The aim of food photography is to show people what they’ll be getting when they buy a certain meal or product.

People often claim that the way food is marketed is misleading–we’ve all been disappointed by the reality versus the advert at a fast food restaurant–but there are several reasons why food stylists and photographers use the tricks that we do.

While we try as much as possible to use the real ingredients and not to be misleading, there are certain tricks of the trade that we use to enhance the look of the ingredients within a photoshoot environment.

Improve the visual freshness of food

Unfortunately, the reality of photoshoots is having food sat out for many minutes or even hours at a time, often under hot lights. If you try to do everything the way you’d do it at a restaurant, the food can end up looking pretty unappetising.

We’re looking to show you the food that you will receive, not to a meal that has been sitting out in a hot studio all morning. Using cooked ingredients that have cooled is a good way to help the dish to look appetising, as they still look the part, but won’t make the other ingredients soggy.

Another trick is to use PVA glue instead of milk or cream. The thickness means that foods won’t sink too much or soak it up, creating a better appearance. The glue also isn’t too runny, so it will stay in place if you pour it over a bowl of strawberries.

These tricks help to prolong the visual freshness of the food for longer, giving us more time to get the shots we need without prepping a dozen versions of the same dish.

Show consumers exactly what they’re getting

When you see those photos of burgers or sandwiches with each different ingredient poking out in a tantalising way, chances are it’s not going to look like that when it arrives. Food stylists often create height between layers using cardboard, or hold ingredients in place with toothpicks.

The reason we shoot like this is to show the consumer exactly what they are getting. Often, the sauces and ingredients are hidden away inside the burger when prepped for consumption.
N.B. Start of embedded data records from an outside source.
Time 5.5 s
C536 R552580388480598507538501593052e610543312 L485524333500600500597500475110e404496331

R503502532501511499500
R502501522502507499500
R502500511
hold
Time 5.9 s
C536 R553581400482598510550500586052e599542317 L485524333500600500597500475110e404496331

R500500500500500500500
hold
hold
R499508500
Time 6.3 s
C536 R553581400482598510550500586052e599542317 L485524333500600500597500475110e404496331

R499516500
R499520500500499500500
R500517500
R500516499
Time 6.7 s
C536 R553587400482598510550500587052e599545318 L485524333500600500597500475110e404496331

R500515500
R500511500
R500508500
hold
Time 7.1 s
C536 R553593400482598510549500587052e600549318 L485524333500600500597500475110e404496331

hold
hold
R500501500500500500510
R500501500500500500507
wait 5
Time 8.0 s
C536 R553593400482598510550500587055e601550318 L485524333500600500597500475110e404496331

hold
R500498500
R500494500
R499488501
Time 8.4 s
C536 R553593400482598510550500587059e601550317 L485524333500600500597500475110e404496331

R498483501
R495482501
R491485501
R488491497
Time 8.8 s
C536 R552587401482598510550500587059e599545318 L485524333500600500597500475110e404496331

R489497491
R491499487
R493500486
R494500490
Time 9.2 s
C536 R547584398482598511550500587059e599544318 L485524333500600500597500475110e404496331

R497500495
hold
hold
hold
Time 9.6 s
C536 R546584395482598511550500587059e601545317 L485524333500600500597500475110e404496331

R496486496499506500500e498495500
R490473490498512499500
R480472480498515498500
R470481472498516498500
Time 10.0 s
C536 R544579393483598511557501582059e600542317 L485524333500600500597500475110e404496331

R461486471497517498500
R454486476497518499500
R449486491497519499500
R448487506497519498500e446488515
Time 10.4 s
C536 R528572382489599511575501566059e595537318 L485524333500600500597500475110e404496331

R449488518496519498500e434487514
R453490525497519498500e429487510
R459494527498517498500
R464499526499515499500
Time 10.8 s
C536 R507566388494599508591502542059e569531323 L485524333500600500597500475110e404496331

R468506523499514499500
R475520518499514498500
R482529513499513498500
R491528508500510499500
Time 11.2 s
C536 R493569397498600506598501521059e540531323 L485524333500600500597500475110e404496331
If we took a photo of a ready-to-eat version that’s just come out of the kitchen, you would mostly just see the bun and the patty. By taking the time to separate the layers and arrange the ingredients in a way that they can be seen clearly, we can better market the dish to consumers.

Take a look at this stacked sandwich that we shot, using these techniques to create an impossibly tall and extremely tantalising product. You would never receive this exact creation at a restaurant, but doesn’t it make your mouth water?